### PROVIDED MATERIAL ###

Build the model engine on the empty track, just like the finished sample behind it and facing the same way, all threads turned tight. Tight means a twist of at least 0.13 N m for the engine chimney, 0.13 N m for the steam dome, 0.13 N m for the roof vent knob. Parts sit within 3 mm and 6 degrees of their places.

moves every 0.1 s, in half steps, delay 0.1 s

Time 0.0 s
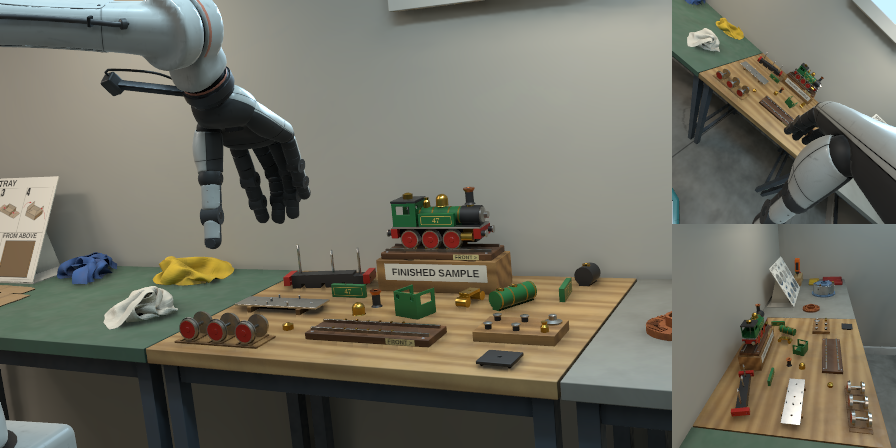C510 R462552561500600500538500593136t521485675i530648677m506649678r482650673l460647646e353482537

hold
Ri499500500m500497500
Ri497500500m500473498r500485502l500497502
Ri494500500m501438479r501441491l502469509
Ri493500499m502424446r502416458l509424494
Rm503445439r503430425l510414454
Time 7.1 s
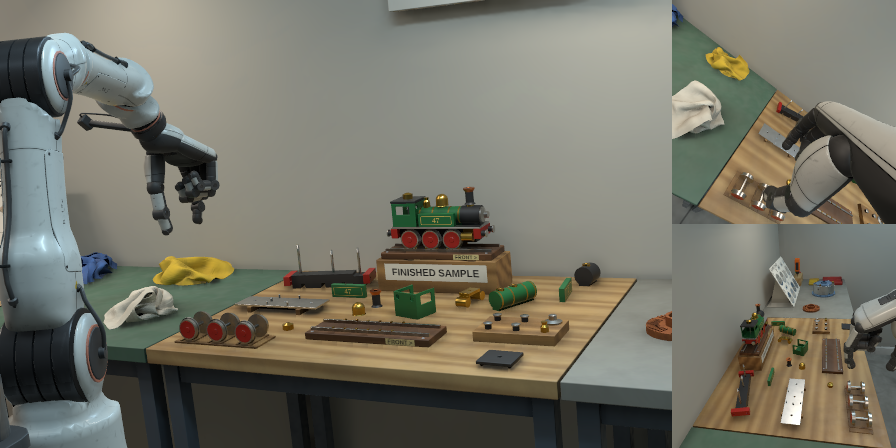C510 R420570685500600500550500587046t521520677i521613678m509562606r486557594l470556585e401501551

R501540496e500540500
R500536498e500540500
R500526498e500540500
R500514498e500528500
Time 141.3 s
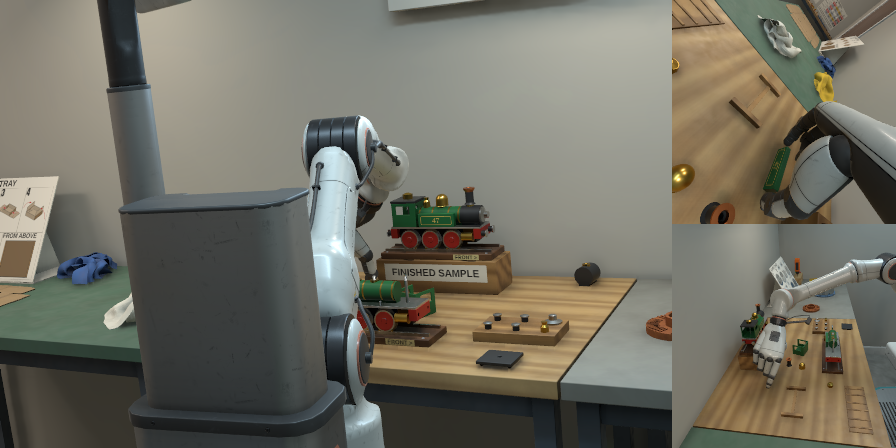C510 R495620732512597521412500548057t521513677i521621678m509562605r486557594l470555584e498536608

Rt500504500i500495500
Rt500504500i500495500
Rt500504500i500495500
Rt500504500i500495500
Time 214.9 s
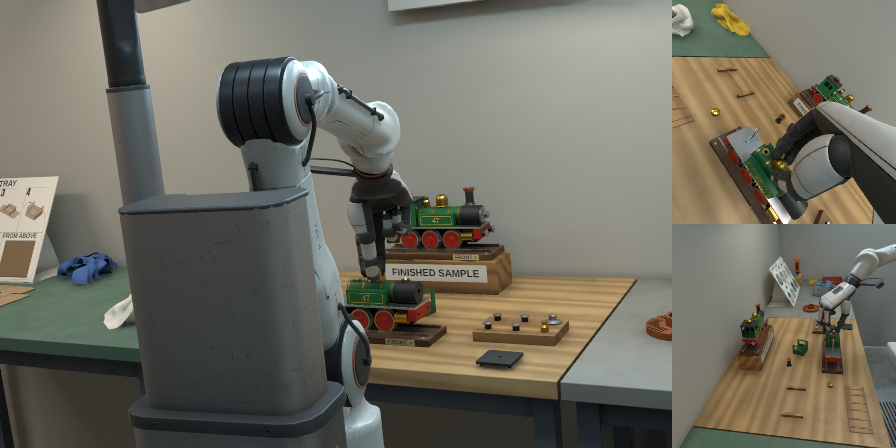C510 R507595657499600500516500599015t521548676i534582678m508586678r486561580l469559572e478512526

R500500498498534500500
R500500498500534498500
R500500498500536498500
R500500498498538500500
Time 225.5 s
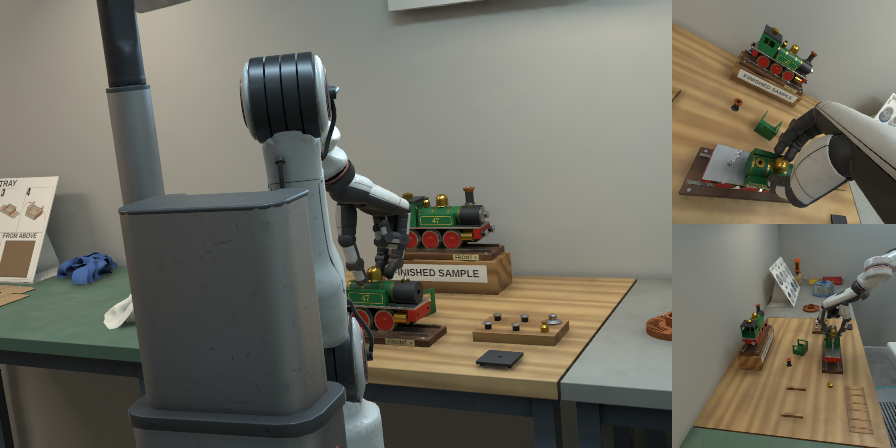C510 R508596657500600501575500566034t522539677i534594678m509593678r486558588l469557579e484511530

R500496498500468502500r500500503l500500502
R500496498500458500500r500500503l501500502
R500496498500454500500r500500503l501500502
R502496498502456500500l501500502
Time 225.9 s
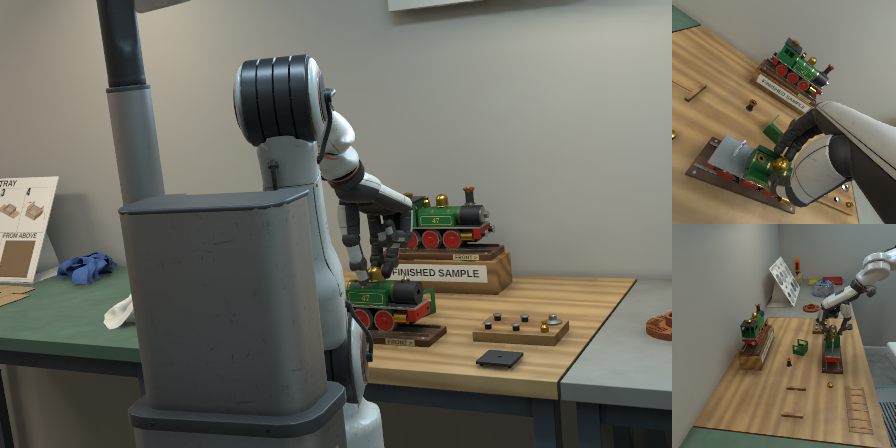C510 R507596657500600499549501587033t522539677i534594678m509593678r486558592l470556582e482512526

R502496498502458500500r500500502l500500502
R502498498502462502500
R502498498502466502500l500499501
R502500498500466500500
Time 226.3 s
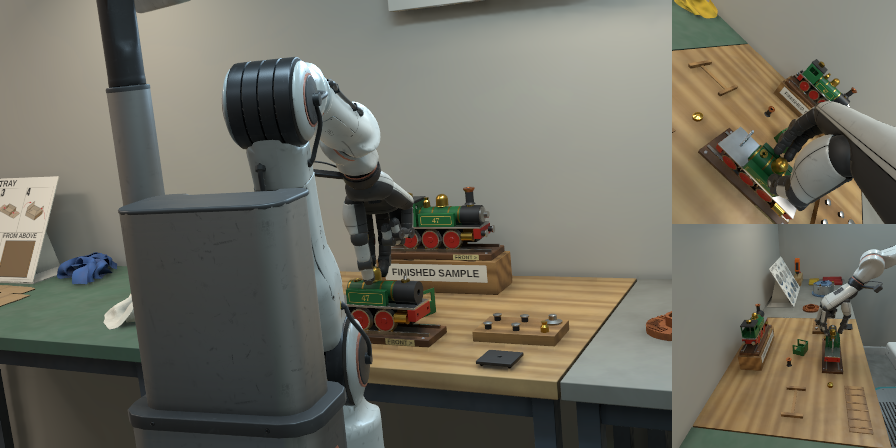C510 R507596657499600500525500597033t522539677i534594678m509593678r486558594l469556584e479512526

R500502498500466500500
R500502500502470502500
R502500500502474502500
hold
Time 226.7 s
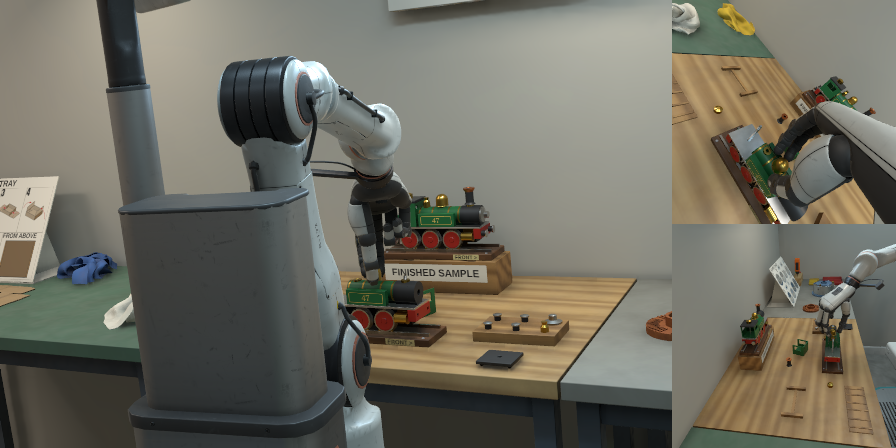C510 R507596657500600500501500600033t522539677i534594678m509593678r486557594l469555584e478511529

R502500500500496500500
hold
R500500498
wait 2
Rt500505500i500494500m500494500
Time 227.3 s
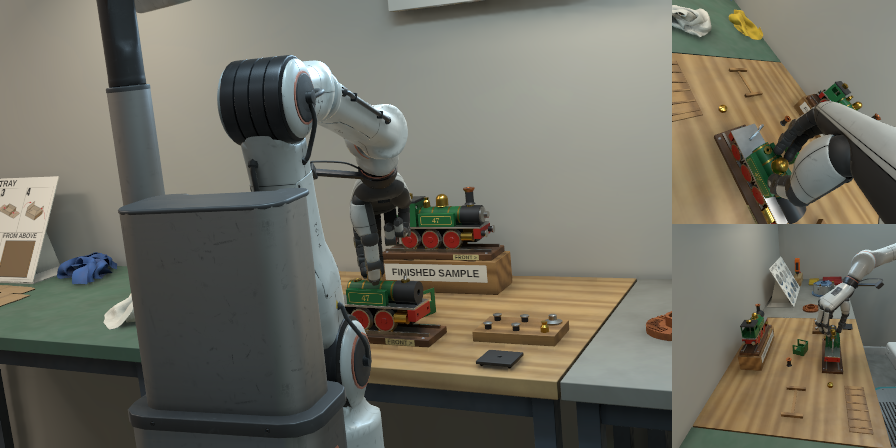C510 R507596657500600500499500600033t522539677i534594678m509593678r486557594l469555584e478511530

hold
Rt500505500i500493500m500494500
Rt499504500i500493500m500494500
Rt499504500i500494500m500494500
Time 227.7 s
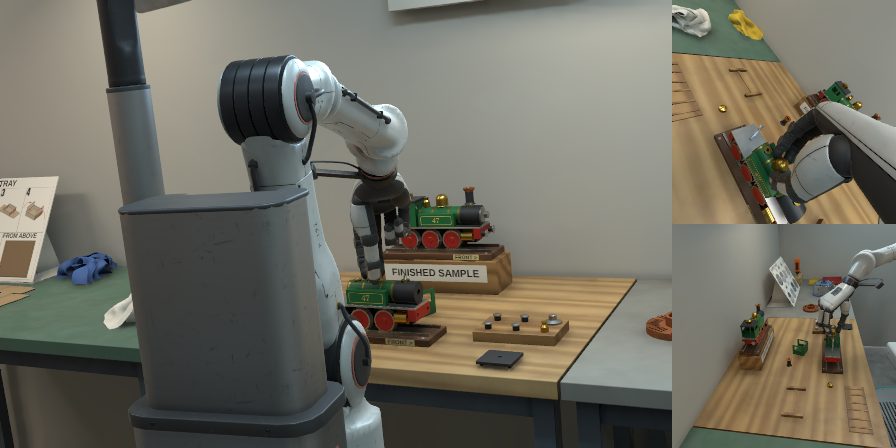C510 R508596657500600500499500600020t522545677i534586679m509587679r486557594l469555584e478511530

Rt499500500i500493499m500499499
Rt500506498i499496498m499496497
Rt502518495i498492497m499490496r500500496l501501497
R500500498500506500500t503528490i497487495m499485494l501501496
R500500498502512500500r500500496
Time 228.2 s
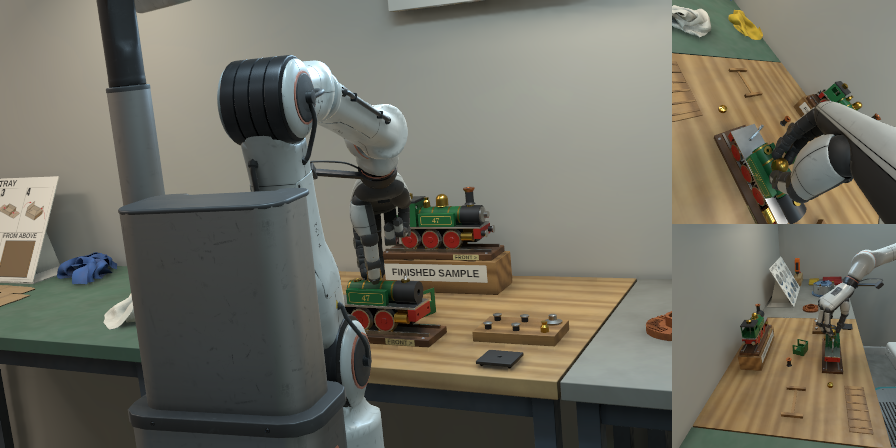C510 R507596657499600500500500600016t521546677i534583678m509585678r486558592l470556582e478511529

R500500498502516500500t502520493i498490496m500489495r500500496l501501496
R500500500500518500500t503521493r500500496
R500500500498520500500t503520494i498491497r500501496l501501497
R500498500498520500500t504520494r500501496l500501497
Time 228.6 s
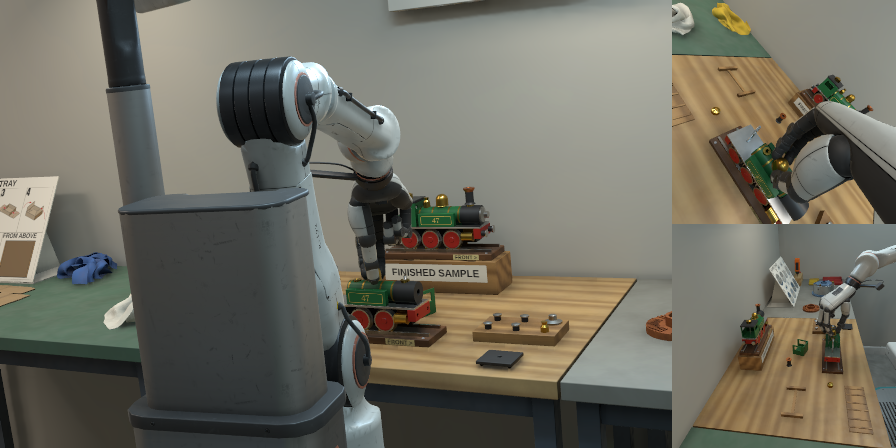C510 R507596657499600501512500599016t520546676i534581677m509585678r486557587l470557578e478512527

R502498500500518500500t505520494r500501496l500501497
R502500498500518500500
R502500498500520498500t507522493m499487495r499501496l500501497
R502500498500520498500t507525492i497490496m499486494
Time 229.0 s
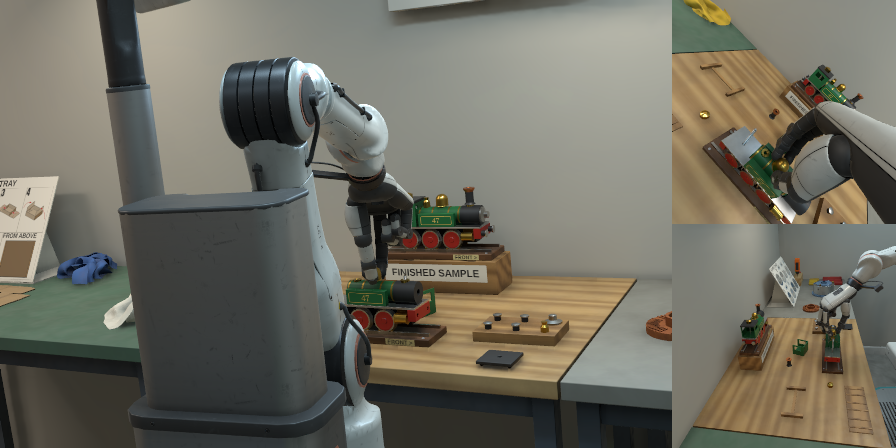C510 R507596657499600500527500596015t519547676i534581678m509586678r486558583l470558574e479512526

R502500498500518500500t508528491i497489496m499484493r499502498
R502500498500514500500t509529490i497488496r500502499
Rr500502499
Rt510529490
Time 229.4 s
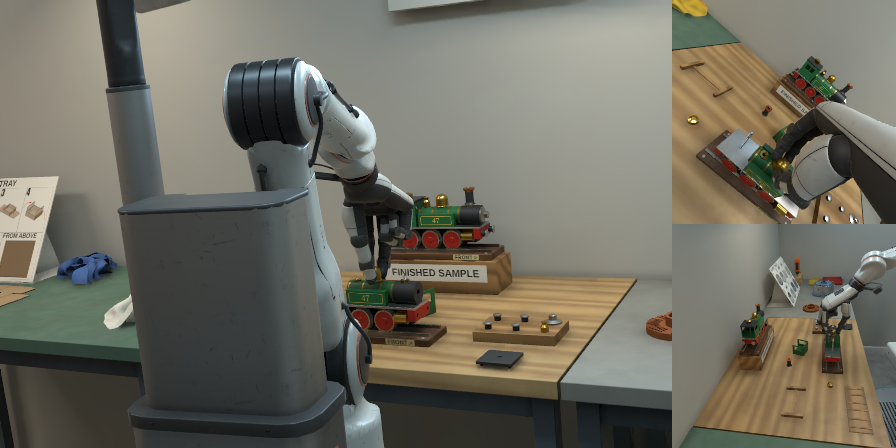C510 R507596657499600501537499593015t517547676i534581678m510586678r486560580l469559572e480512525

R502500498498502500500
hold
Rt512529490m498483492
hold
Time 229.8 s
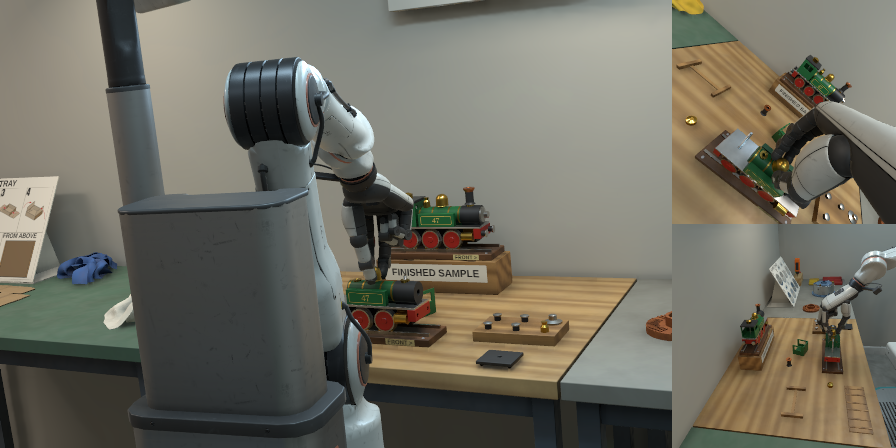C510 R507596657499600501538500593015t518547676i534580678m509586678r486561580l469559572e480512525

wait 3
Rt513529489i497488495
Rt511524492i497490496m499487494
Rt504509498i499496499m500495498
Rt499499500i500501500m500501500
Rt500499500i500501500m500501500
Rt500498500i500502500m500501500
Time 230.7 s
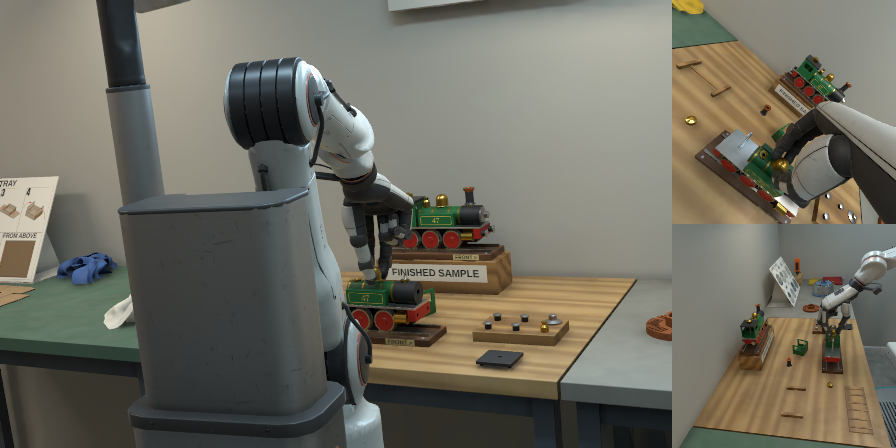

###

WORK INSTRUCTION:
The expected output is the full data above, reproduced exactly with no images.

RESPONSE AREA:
Build the model engine on the empty track, just like the finished sample behind it and facing the same way, all threads turned tight. Tight means a twist of at least 0.13 N m for the engine chimney, 0.13 N m for the steam dome, 0.13 N m for the roof vent knob. Parts sit within 3 mm and 6 degrees of their places.

moves every 0.1 s, in half steps, delay 0.1 s

Time 0.0 s
C510 R462552561500600500538500593136t521485675i530648677m506649678r482650673l460647646e353482537

hold
Ri499500500m500497500
Ri497500500m500473498r500485502l500497502
Ri494500500m501438479r501441491l502469509
Ri493500499m502424446r502416458l509424494
Rm503445439r503430425l510414454
Time 7.1 s
C510 R420570685500600500550500587046t521520677i521613678m509562606r486557594l470556585e401501551

R501540496e500540500
R500536498e500540500
R500526498e500540500
R500514498e500528500
Time 141.3 s
C510 R495620732512597521412500548057t521513677i521621678m509562605r486557594l470555584e498536608

Rt500504500i500495500
Rt500504500i500495500
Rt500504500i500495500
Rt500504500i500495500
Time 214.9 s
C510 R507595657499600500516500599015t521548676i534582678m508586678r486561580l469559572e478512526

R500500498498534500500
R500500498500534498500
R500500498500536498500
R500500498498538500500
Time 225.5 s
C510 R508596657500600501575500566034t522539677i534594678m509593678r486558588l469557579e484511530

R500496498500468502500r500500503l500500502
R500496498500458500500r500500503l501500502
R500496498500454500500r500500503l501500502
R502496498502456500500l501500502
Time 225.9 s
C510 R507596657500600499549501587033t522539677i534594678m509593678r486558592l470556582e482512526

R502496498502458500500r500500502l500500502
R502498498502462502500
R502498498502466502500l500499501
R502500498500466500500
Time 226.3 s
C510 R507596657499600500525500597033t522539677i534594678m509593678r486558594l469556584e479512526

R500502498500466500500
R500502500502470502500
R502500500502474502500
hold
Time 226.7 s
C510 R507596657500600500501500600033t522539677i534594678m509593678r486557594l469555584e478511529

R502500500500496500500
hold
R500500498
wait 2
Rt500505500i500494500m500494500
Time 227.3 s
C510 R507596657500600500499500600033t522539677i534594678m509593678r486557594l469555584e478511530

hold
Rt500505500i500493500m500494500
Rt499504500i500493500m500494500
Rt499504500i500494500m500494500
Time 227.7 s
C510 R508596657500600500499500600020t522545677i534586679m509587679r486557594l469555584e478511530

Rt499500500i500493499m500499499
Rt500506498i499496498m499496497
Rt502518495i498492497m499490496r500500496l501501497
R500500498500506500500t503528490i497487495m499485494l501501496
R500500498502512500500r500500496
Time 228.2 s
C510 R507596657499600500500500600016t521546677i534583678m509585678r486558592l470556582e478511529

R500500498502516500500t502520493i498490496m500489495r500500496l501501496
R500500500500518500500t503521493r500500496
R500500500498520500500t503520494i498491497r500501496l501501497
R500498500498520500500t504520494r500501496l500501497
Time 228.6 s
C510 R507596657499600501512500599016t520546676i534581677m509585678r486557587l470557578e478512527

R502498500500518500500t505520494r500501496l500501497
R502500498500518500500
R502500498500520498500t507522493m499487495r499501496l500501497
R502500498500520498500t507525492i497490496m499486494
Time 229.0 s
C510 R507596657499600500527500596015t519547676i534581678m509586678r486558583l470558574e479512526

R502500498500518500500t508528491i497489496m499484493r499502498
R502500498500514500500t509529490i497488496r500502499
Rr500502499
Rt510529490
Time 229.4 s
C510 R507596657499600501537499593015t517547676i534581678m510586678r486560580l469559572e480512525

R502500498498502500500
hold
Rt512529490m498483492
hold
Time 229.8 s
C510 R507596657499600501538500593015t518547676i534580678m509586678r486561580l469559572e480512525

wait 3
Rt513529489i497488495
Rt511524492i497490496m499487494
Rt504509498i499496499m500495498
Rt499499500i500501500m500501500
Rt500499500i500501500m500501500
Rt500498500i500502500m500501500
Time 230.7 s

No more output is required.